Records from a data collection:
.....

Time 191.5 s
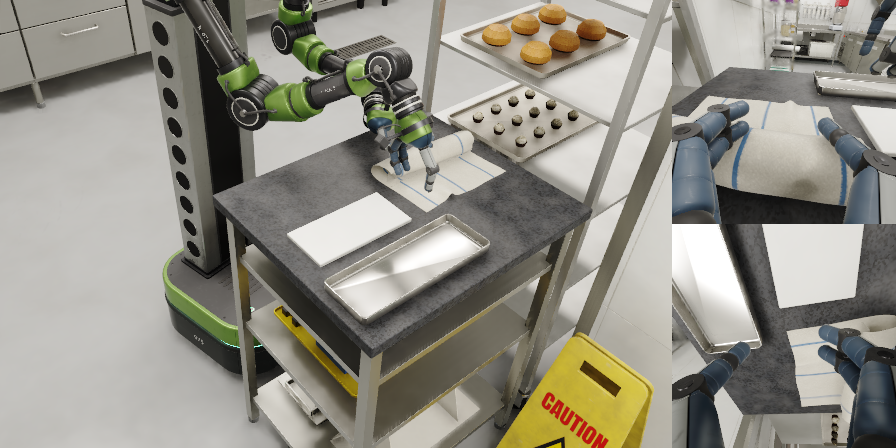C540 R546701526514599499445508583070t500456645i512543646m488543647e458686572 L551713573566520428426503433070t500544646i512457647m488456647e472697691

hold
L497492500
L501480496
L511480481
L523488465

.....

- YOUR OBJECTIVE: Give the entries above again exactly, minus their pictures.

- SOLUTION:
Time 191.5 s
C540 R546701526514599499445508583070t500456645i512543646m488543647e458686572 L551713573566520428426503433070t500544646i512457647m488456647e472697691

hold
L497492500
L501480496
L511480481
L523488465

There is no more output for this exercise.